2. Annulation de la dette et de la déchéance professionnelle si la continuité s'avère impossible

 

Si l'activité d'une personne physique n'est plus viable et qu'une procédure de liquidation est inévitable, la directive prévoit que l’entrepreneur concerné doit avoir la possibilité d’une remise (totale) de ses dettes dans un délai maximum de trois ans. En outre, toute déchéance du droit d'exercer activité commerciale, industrielle, artisanale ou professionnelle qui est uniquement liée à l'insolvabilité de l’entrepreneur doit être annulée. Cela, bien sûr, à condition que l'entrepreneur ait agi de bonne foi. La philosophie du législateur européen est claire.

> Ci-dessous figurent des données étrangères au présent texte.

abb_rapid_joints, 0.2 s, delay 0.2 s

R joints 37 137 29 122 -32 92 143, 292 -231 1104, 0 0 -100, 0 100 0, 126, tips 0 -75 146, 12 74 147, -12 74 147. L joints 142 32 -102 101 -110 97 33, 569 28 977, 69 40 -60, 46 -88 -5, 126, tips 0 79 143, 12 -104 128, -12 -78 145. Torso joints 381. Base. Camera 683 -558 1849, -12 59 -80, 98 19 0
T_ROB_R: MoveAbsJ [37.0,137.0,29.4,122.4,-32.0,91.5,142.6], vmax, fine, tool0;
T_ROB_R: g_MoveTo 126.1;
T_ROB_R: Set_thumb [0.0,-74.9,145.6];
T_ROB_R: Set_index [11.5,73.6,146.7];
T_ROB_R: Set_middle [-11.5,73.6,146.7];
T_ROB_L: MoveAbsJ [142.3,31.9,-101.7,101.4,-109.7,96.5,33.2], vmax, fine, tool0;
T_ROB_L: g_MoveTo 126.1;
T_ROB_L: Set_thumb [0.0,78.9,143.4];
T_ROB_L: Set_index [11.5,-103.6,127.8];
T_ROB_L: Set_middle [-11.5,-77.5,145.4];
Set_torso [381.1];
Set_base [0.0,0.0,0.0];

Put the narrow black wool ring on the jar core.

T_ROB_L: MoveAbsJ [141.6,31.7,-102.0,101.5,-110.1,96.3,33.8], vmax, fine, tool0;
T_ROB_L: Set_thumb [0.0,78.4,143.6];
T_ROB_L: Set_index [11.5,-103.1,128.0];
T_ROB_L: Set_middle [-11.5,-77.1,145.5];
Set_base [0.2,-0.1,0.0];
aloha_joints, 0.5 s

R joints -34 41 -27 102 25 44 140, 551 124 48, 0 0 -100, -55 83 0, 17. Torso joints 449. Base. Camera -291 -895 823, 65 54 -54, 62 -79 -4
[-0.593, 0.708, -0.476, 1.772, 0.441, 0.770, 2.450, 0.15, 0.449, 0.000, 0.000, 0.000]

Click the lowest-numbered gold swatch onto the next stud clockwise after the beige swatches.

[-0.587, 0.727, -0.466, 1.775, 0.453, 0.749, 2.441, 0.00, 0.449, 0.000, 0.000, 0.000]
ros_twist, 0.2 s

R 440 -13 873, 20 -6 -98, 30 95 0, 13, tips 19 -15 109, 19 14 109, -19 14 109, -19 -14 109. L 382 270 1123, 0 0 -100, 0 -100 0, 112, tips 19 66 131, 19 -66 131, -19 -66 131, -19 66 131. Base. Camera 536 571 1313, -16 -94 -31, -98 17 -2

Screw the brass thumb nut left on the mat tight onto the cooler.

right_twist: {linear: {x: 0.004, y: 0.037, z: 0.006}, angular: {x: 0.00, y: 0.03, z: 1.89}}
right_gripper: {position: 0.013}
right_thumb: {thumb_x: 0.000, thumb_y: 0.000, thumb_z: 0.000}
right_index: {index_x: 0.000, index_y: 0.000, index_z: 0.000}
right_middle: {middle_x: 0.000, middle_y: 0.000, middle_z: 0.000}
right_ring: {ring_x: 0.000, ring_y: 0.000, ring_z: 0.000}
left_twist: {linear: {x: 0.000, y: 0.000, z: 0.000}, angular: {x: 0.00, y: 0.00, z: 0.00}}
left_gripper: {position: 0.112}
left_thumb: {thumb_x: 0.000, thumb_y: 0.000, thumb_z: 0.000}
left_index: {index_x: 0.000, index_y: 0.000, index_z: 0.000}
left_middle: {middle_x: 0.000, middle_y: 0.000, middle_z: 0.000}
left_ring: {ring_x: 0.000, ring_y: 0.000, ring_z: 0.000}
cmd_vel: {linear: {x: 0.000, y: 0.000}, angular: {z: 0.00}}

L'esprit d'entreprise est stimulé autant que possible. Une tentative infructueuse ne peut pas mettre un entrepreneur hors jeu.

 

3. Efficacité des procédures de restructuration, d'insolvabilité et de remise

 

La directive se concentre également sur l'amélioration de l'efficacité des procédures de restructuration, d'insolvabilité et de remise de la dette. L'accent est mis sur l'expertise de ce que l'on appelle les "praticiens dans le domaine de la restructuration", c'est-à-dire les magistrats ou les fonctionnaires qui s'occupent de ces procédures. Ils devraient recevoir une formation appropriée et les États membres devraient mettre en place des mécanismes de suivi et de réglementation appropriés pour contrôler efficacement le travail des praticiens. La directive souligne également l'importance du traitement électronique des procédures concernées, c'est-à-dire la communication par voie électronique de la déclaration de créances, de la soumission de plans de restructuration ou de remboursement, de la notification aux créanciers et de l’introduction de contestations et de recours. La Belgique a déjà pris des mesures importantes à cet égard avec le système électronique Regsol.

 

Et maintenant ?

Le législateur belge a jusqu'au 17 juillet 2021 pour mettre en œuvre la directive. Il reste à voir comment le législateur belge va s'y prendre. Va-t-il changer le minimum ou aller plus loin ? En tout état de cause, le livre XX de la CDE subira un certain nombre de modifications importantes dans un laps de temps relativement court.